In questi primi giorni del suo pontificato papa Francesco ci sta stupendo di momento in momento. Non c’è occasione in cui – prendendo la parola o compiendo con semplicità alcuni gesti – non ci provoca positivamente con la radicalità originaria del Vangelo. Non che prima non si annunciasse il Vangelo nella Chiesa, ci mancherebbe altro! Soltanto che, con il passare del tempo, l’attenzione era ormai andata posandosi su ciò che è secondario o che attira maggiormente la curiosità della gente.
Gli scandali messi a più riprese in primo piano da parte dei media, un clima di sfiducia e di divisione all’interno della comunità cristiana, una certa cura esagerata della Chiesa nel dire se stessa e nel difendersi anche attraverso dei segni esteriori, alla fine hanno messo in secondo piano ciò che doveva rimanere – e rimane comunque – il suo cuore, il motivo del suo esistere nel mondo: la persona di Gesù e la parola della Croce, che poi si traduce anche nell’attenzione all’uomo e, in particolare, al povero e all’ultimo.
Papa Francesco non ha fatto altro che ricordarlo, non perché ha assunto un ruolo – quello del Sommo Pontefice – ma semplicemente perché questo Vangelo lo ha vissuto nella propria esistenza e lo sta vivendo ancora oggi nella sua esperienza spirituale di cristiano e di discepolo del Signore.

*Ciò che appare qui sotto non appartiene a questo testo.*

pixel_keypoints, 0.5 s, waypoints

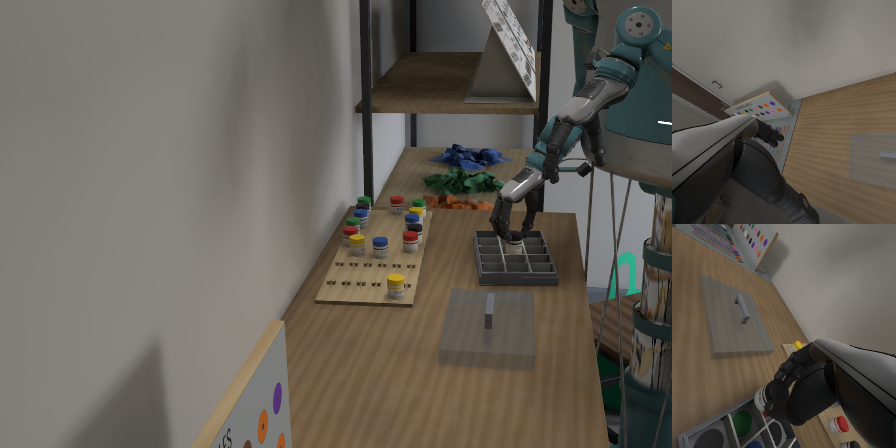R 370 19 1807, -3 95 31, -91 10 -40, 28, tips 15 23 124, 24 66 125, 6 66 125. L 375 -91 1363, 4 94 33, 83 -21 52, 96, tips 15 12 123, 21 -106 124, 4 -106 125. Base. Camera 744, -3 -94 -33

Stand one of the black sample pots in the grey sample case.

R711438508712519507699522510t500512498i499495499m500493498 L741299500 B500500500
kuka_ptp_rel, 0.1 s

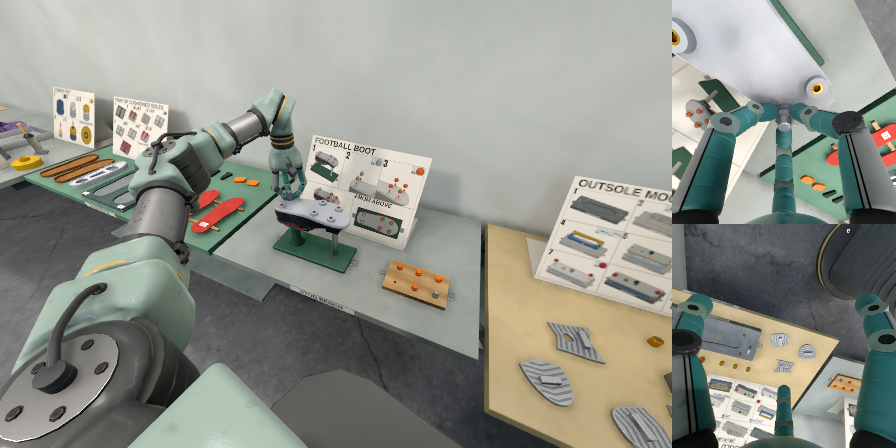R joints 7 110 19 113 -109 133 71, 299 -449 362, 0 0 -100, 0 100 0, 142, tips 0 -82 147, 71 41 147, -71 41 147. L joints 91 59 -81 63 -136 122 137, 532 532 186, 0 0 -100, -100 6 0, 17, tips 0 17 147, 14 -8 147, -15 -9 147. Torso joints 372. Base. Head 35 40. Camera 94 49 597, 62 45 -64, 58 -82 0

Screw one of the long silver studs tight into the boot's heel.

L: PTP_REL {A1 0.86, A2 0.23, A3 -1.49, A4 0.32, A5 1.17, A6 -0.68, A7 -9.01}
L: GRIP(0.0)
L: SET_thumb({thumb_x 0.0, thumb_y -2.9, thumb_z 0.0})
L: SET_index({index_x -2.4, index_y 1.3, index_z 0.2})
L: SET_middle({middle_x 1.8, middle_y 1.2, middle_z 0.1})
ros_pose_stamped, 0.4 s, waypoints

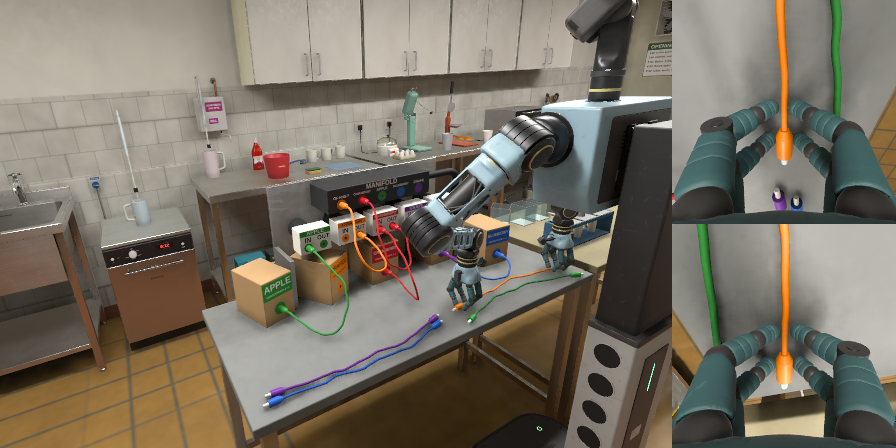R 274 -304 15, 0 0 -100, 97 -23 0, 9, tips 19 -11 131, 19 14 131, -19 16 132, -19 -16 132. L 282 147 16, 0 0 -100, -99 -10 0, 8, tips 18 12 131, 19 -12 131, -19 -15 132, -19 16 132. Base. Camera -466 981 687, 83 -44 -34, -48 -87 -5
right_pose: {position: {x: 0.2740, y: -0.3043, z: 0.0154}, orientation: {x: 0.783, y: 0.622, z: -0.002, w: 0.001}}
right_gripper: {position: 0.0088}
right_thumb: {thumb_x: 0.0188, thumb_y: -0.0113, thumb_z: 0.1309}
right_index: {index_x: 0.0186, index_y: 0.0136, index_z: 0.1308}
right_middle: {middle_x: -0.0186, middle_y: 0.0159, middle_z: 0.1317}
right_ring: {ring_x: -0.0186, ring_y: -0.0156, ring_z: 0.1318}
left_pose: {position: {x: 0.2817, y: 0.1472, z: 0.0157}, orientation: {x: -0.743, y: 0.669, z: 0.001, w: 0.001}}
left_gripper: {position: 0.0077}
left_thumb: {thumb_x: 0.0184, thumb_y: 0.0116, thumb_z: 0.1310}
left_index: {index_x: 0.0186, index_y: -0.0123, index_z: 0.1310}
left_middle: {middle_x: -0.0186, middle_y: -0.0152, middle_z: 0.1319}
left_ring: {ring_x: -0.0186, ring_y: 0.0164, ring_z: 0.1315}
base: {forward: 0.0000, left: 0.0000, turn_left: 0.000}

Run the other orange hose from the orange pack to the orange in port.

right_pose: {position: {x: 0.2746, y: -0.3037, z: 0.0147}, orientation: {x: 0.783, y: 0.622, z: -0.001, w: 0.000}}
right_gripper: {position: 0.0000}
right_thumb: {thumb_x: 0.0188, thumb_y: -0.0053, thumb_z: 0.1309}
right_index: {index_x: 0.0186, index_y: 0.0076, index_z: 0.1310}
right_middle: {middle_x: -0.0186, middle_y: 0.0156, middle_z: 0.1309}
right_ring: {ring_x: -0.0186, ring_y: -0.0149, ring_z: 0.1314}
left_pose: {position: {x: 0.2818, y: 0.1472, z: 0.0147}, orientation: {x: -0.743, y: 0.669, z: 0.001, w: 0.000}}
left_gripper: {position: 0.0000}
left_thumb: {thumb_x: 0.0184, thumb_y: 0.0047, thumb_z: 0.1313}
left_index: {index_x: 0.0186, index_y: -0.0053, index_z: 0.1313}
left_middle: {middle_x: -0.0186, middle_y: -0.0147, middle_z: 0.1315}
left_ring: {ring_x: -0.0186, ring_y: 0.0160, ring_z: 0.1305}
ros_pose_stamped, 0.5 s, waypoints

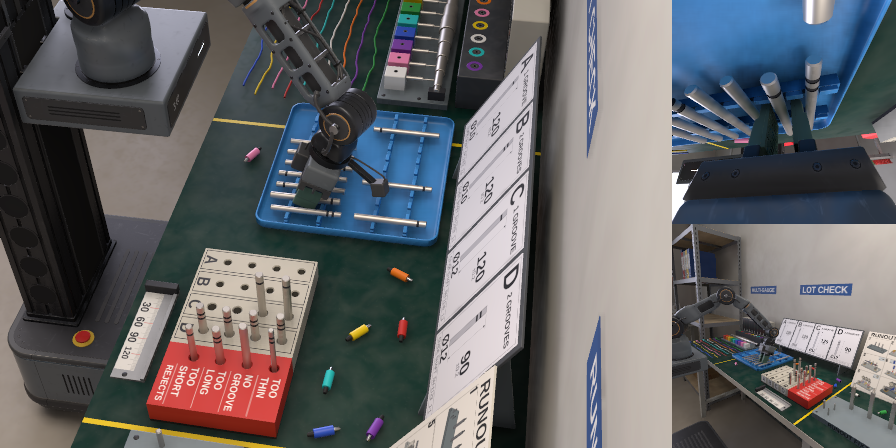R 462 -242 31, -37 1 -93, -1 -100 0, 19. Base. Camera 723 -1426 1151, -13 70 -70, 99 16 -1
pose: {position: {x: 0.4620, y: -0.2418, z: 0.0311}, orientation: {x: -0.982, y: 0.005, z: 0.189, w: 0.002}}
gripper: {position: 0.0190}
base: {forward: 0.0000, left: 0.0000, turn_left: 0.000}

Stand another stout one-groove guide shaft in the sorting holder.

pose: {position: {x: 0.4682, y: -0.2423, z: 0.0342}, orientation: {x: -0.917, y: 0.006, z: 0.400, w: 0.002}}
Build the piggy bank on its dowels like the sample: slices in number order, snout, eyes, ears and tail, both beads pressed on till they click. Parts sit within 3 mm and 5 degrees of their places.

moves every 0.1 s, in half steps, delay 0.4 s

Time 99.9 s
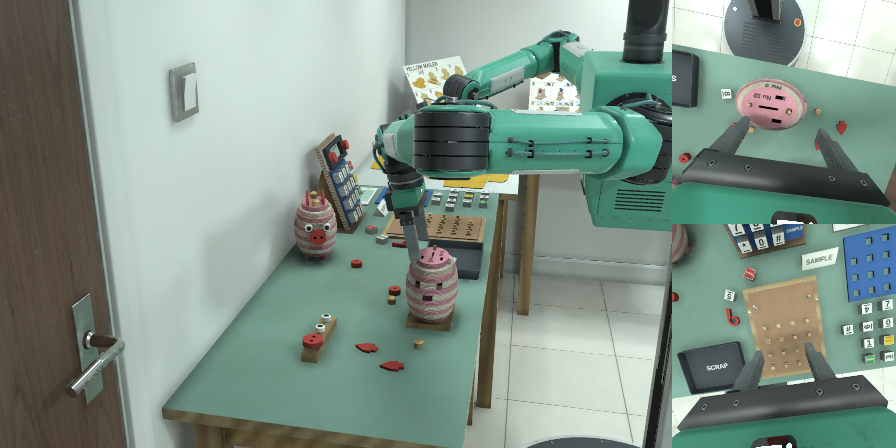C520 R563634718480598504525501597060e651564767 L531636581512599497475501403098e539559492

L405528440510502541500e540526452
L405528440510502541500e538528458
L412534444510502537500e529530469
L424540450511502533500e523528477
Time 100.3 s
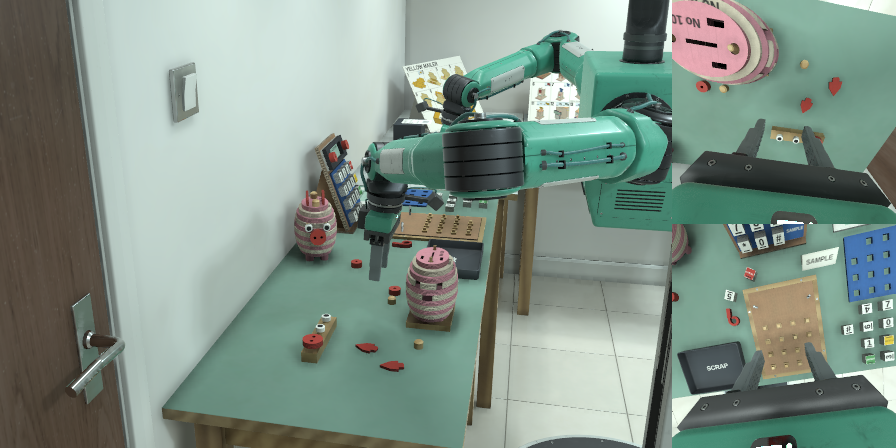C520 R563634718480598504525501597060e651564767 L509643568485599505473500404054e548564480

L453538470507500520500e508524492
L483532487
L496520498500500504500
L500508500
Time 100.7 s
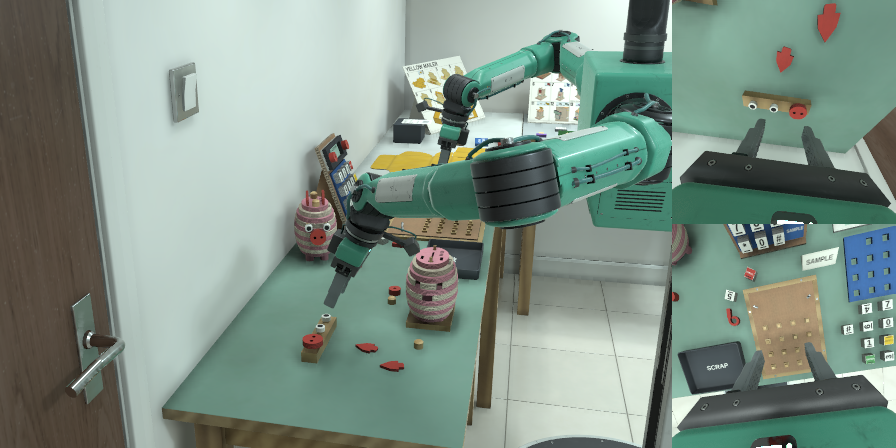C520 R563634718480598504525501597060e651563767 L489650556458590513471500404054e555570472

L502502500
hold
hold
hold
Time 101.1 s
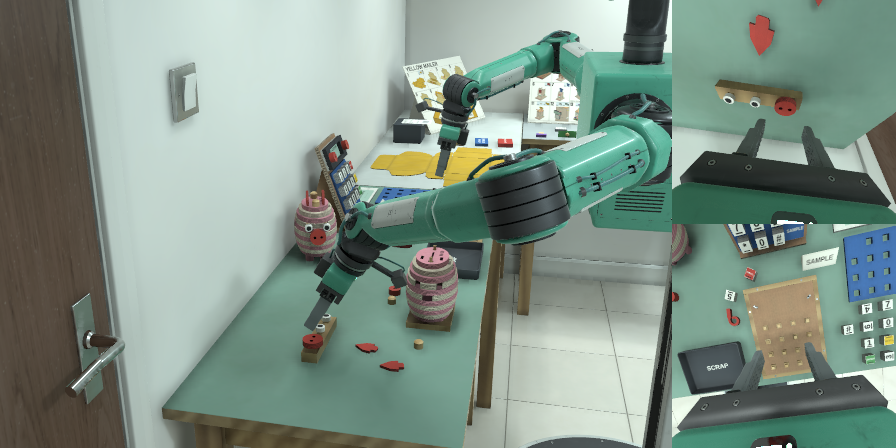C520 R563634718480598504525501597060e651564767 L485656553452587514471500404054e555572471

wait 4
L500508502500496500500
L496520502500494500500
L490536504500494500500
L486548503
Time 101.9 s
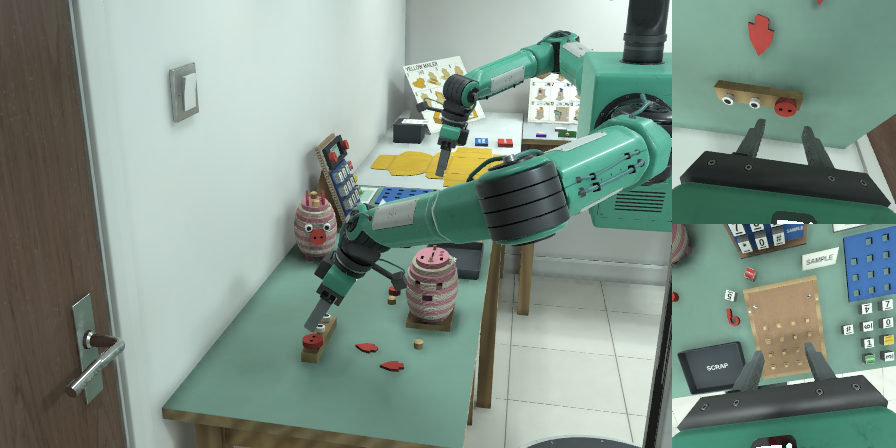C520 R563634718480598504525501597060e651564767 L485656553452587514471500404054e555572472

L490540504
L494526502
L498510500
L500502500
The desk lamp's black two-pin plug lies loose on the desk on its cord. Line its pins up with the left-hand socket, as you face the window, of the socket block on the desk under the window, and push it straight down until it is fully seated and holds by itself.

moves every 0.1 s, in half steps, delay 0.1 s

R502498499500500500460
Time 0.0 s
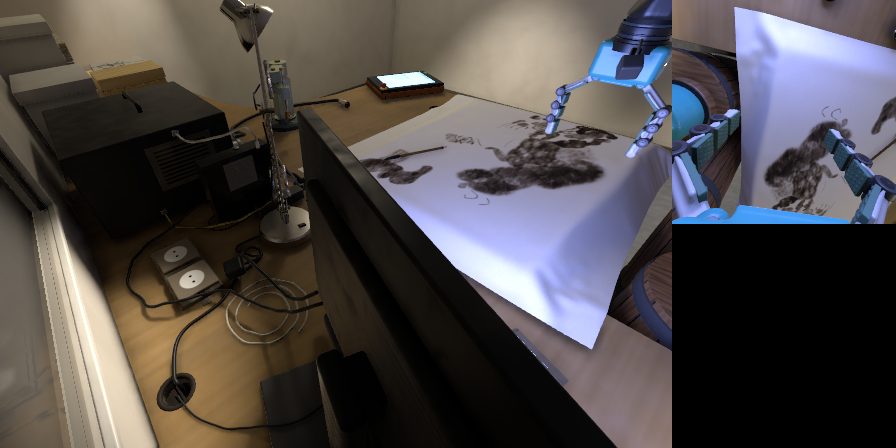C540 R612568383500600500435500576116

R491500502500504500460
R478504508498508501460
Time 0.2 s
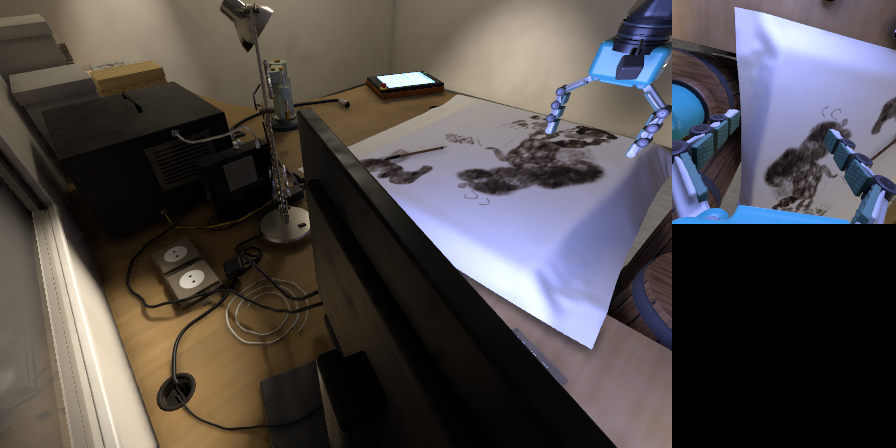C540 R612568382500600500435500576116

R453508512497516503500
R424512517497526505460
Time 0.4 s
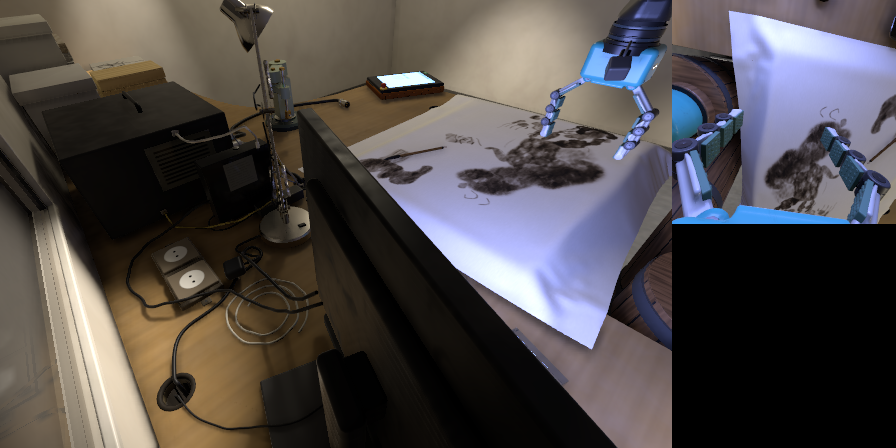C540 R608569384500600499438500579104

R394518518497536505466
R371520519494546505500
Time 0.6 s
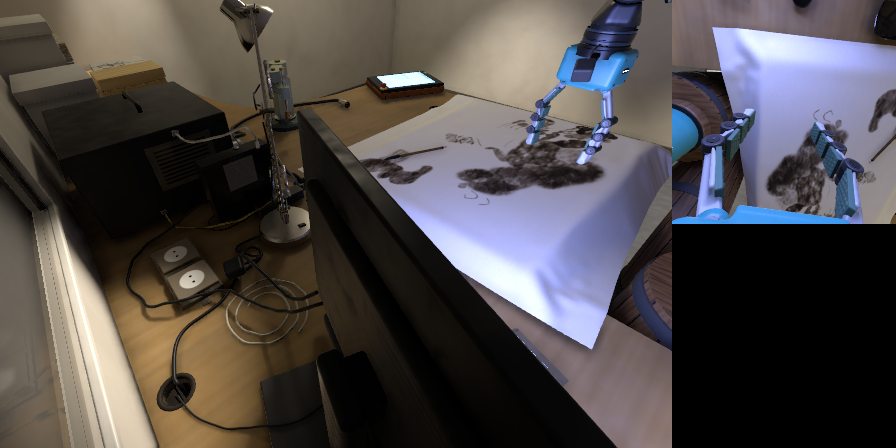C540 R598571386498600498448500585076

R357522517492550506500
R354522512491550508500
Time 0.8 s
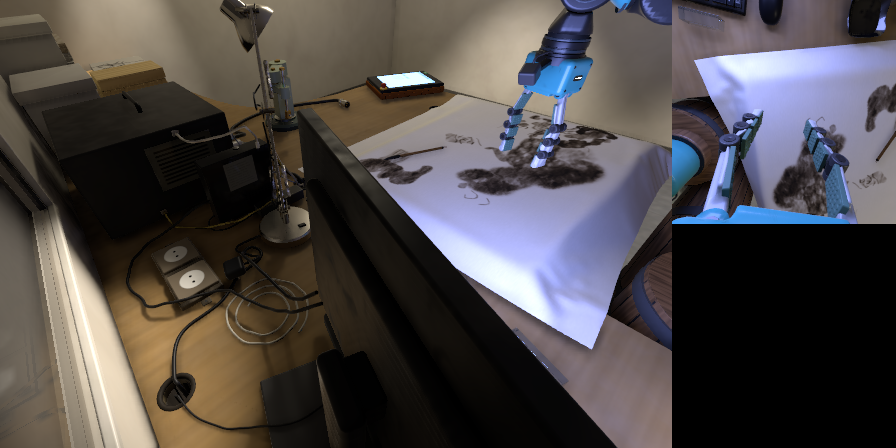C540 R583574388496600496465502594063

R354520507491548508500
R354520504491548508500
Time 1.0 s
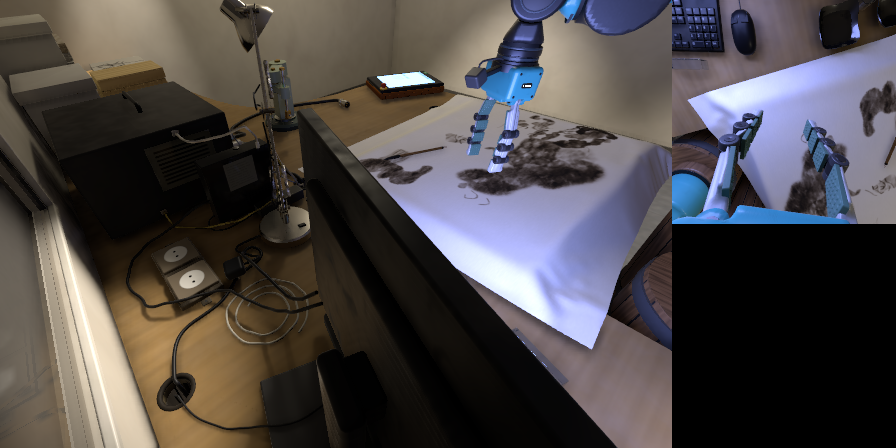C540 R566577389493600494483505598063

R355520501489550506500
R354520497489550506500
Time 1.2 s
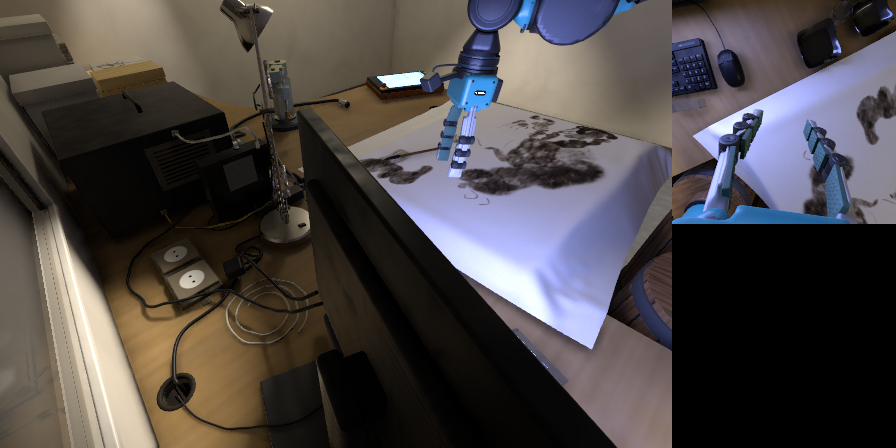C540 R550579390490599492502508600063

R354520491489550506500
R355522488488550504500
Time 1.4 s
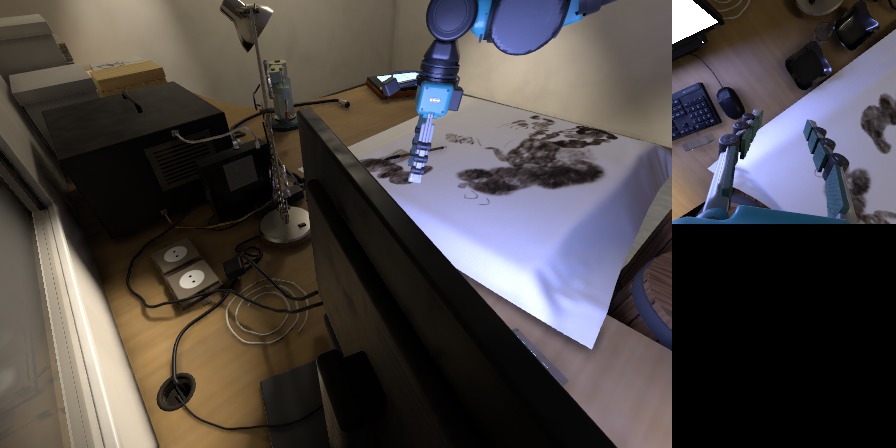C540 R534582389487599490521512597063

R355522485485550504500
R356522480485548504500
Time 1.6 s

Dalla loggia di San Pietro - Lo ha fatto fin dal primo momento, presentandosi ritto, in piedi, davanti alla folla, dalla loggia di San Pietro, senza dire all’inizio alcuna parola. Nello stesso atteggiamento con cui Gesù è rimasto ritto davanti al procuratore romano e alla folla che lo accusava, durante la sua passione, e si è poi manifestato in mezzo ai discepoli radunati insieme, in piedi, dopo la sua risurrezione.
Lo ha fatto mostrando la sua semplice umanità, prima ancora che la sua levatura spirituale, con un linguaggio che è andato subito al cuore delle persone: il saluto della “buona sera”, il racconto della sua nomina a “vescovo di Roma”, preso dai suoi fratelli “dalla fine del mondo”, la preghiera per il suo predecessore – una preghiera cristiana tradizionale e accessibile a tutti, fatta di un Pater, Ave, Gloria –, il legame stretto e inscindibile con il suo popolo – “vescovo e popolo” che camminano insieme, secondo il dettame che il Concilio Vaticano II usa per descrivere l’identità esteriore della Chiesa – la richiesta della preghiera per sé, prima della benedizione, ottenendo dalle migliaia di persone presenti in piazza San Pietro un silenzio più ricco di molte parole, la benedizione e un cordiale arrivederci.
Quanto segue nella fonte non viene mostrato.